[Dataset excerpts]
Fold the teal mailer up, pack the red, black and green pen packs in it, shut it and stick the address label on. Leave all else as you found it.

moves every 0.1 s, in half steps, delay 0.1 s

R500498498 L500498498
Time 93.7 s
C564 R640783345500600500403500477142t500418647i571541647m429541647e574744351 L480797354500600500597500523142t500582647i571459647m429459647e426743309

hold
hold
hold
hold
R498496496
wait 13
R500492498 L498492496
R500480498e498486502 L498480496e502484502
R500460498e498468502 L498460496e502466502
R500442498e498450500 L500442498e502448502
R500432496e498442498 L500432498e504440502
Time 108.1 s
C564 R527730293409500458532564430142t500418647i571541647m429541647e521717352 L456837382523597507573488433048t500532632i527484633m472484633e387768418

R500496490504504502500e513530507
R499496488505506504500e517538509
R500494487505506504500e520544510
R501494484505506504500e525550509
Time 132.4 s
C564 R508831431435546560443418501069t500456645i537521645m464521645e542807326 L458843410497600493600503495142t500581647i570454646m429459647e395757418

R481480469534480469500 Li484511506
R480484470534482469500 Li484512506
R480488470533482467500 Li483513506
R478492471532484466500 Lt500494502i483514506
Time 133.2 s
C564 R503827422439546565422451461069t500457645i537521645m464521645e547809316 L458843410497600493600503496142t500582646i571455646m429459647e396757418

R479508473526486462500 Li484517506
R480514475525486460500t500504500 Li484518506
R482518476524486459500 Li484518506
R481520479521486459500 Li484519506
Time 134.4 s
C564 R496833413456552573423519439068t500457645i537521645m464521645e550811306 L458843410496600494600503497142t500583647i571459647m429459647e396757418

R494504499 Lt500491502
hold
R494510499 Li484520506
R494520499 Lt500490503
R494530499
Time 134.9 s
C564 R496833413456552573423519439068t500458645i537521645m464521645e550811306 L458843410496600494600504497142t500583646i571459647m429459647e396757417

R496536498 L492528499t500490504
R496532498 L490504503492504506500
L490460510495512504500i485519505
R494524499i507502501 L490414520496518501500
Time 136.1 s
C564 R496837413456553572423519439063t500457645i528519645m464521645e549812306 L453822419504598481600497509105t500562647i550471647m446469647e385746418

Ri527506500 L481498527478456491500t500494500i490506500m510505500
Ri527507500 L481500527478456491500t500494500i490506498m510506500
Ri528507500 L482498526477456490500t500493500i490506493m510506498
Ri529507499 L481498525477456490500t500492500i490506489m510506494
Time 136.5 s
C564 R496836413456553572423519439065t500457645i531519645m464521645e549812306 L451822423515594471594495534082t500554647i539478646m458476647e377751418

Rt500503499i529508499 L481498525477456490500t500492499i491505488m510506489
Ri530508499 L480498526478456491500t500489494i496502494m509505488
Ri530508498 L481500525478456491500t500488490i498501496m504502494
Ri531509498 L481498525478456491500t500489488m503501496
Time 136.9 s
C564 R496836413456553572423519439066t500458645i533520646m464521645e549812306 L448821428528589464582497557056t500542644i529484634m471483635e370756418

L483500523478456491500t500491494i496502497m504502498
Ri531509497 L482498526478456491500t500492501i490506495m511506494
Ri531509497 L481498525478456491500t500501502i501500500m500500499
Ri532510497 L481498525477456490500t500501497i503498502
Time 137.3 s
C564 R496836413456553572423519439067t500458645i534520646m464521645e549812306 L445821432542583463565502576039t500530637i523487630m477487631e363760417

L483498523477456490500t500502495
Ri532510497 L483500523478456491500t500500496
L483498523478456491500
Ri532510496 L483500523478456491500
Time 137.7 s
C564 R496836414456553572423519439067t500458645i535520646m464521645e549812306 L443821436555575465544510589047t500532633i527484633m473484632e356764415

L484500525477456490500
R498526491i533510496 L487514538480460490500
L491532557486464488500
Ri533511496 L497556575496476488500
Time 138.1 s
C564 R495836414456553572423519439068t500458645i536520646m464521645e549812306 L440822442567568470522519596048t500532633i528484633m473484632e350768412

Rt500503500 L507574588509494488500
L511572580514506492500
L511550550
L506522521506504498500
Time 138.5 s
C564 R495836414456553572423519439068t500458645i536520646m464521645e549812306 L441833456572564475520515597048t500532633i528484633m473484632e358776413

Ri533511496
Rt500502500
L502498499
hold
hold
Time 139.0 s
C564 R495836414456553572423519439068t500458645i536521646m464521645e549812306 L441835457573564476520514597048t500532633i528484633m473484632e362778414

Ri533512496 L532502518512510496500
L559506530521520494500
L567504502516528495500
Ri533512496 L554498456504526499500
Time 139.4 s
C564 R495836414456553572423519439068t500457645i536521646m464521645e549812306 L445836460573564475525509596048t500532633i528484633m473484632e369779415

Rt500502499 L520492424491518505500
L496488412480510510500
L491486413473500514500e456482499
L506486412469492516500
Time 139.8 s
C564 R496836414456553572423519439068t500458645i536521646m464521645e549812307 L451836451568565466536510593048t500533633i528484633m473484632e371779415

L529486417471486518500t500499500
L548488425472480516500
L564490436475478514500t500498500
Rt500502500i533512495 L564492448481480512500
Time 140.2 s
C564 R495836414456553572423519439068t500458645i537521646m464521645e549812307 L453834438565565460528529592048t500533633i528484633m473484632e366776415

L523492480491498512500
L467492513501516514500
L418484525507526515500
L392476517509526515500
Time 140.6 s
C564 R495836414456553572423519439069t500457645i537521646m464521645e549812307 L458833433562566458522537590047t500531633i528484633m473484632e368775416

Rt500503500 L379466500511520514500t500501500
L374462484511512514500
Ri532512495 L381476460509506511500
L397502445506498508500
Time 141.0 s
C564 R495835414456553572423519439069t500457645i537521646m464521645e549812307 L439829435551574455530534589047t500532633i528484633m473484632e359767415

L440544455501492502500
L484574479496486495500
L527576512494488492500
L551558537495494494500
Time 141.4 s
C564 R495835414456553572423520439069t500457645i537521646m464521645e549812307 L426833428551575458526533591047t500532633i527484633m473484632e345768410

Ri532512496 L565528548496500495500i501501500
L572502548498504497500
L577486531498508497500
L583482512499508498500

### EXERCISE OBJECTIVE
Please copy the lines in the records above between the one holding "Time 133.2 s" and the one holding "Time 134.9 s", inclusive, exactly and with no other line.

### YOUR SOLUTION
Time 133.2 s
C564 R503827422439546565422451461069t500457645i537521645m464521645e547809316 L458843410497600493600503496142t500582646i571455646m429459647e396757418

R479508473526486462500 Li484517506
R480514475525486460500t500504500 Li484518506
R482518476524486459500 Li484518506
R481520479521486459500 Li484519506
Time 134.4 s
C564 R496833413456552573423519439068t500457645i537521645m464521645e550811306 L458843410496600494600503497142t500583647i571459647m429459647e396757418

R494504499 Lt500491502
hold
R494510499 Li484520506
R494520499 Lt500490503
R494530499
Time 134.9 s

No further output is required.